A única coisa que permanece é a mudança
O mesmo brilho que me alumia os passos pode me cegar
Quando falo de mim, não estou falando de alguém
O único Deus que posso ver é o mundo
Cada erro é um desvio para fora de mim
A vontade pode (ou não) ser sua própria extinção
Quando falo de paz, não é de mim que falo
A mesma vida divide a substância-corpo existencial
A vontade presencia os fatos, crê nas regras
Cada caminho é um caminho para dentro de mim

As Árvores

sexta-feira, 3 de junho de 2016

Contei às árvores que também sou a noite. "Então mostre-nos suas estrelas", ela suplicaram-me. E eu lhes disse: "eu sou a noite, não o sonho que a habita".

O Livro do Mundo

quinta-feira, 2 de junho de 2016

A Natureza é nossa primeira e grande mestra, nossa professora... Somos resultantes dos processos da Natureza e nela podemos encontrar reflexos do inominável em nós. Todo o nosso conhecimento, nossa saúde, nosso existir, tudo isso faz parte do banquete servido pela Natureza... Nós não somos seus hóspedes, somos seus filhos - compartilhamos muito mais que sua substância.

Não somos irmãos? Não somos fruto da ação do cosmos no espaço-tempo Terra?

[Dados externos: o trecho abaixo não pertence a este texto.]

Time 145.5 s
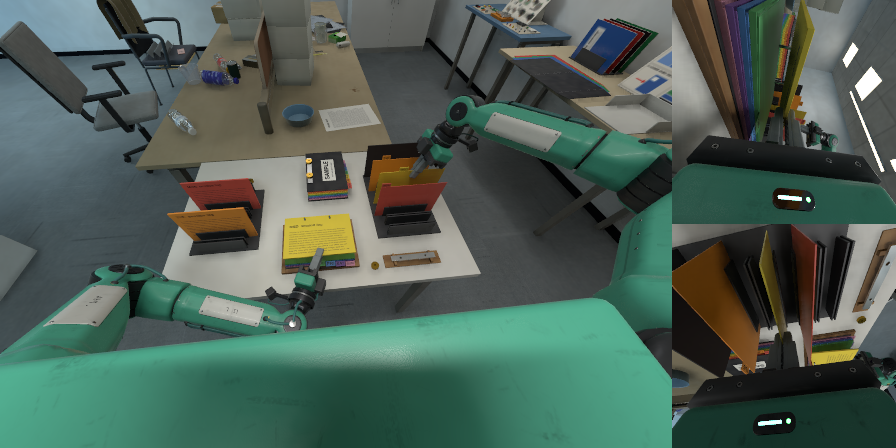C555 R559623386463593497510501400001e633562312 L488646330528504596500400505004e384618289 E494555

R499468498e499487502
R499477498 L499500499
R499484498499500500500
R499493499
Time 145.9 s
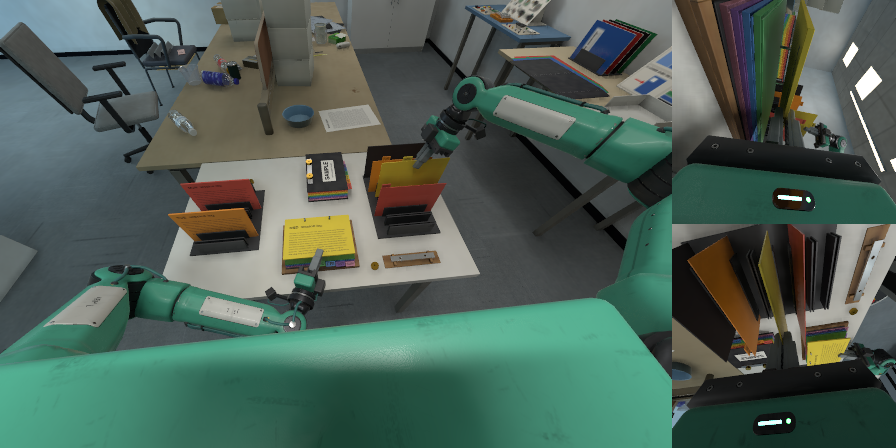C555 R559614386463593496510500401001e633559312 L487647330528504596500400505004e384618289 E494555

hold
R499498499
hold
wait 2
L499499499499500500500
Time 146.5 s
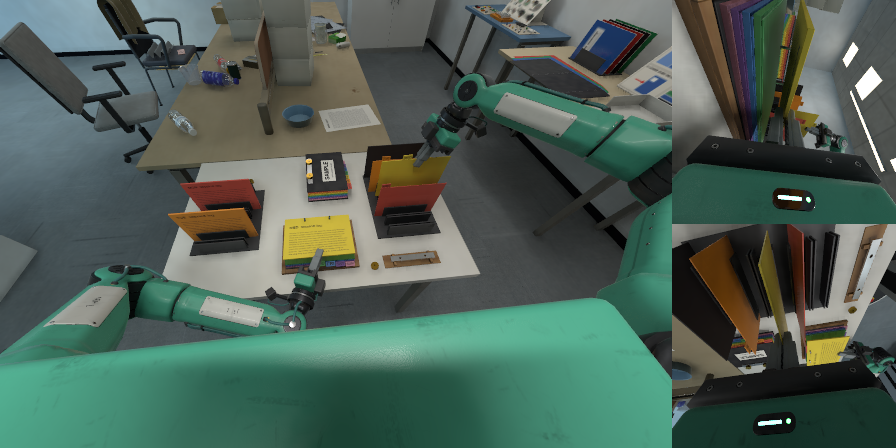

Está diante de nós: o livro do mundo só não lê quem não quer!

Mas eu me encanto.
Eu amo seguir o rumo de um ramo
e ver no que árvores, que jardim,
tudo se dará, as profecias climáticas,
as vivências metafísicas,
toda a orquestra de falhas não fará mais sentido,
nós não mais tocaremos sons,
nós tocaremos nossas almas...

Estrelas ao Contrário

quarta-feira, 1 de junho de 2016

Passei mal em plena rua. Ninguém me ajudou. Minha visão estava turva, eu cambaleava, pedindo ajuda, mas nada. Todos tão ocupados e eu sozinho na calçada perdendo consciência. Primeiro perdi a razão. Não podia me queixar, afinal, quem é que sabe de alguma coisa? Dava na mesma, mas... Ainda pensando assim eu perdi o equilíbrio e exagerei uma translação ao redor de mim mesmo, eu me orbitava e tropecei numa placa. Caí, tentando segurar alguma imagem do que sobrava de quem eu era, todas derramaram... A sociedade foi-me chovendo decadências, "estrelas ao contrário", alguém me sussurrava e eu não entendi. Perdi a identidade, perdi a noção. Não havia a quem recorrer, eu já não era ninguém. Anoiteci na rua, quase congelei. O tempo passou sem que eu notasse e, quando emagreci, quando eu não tinha nada, quando eu morri... Tiraram uma foto minha. O vivo enoja, enjoa, dá asco! O morto é coisa, é fácil. Coisa pode virar arte. Gente só pode ser arte se for gente ou coisa. Mas vivo eu era indigesto, eu era indigente.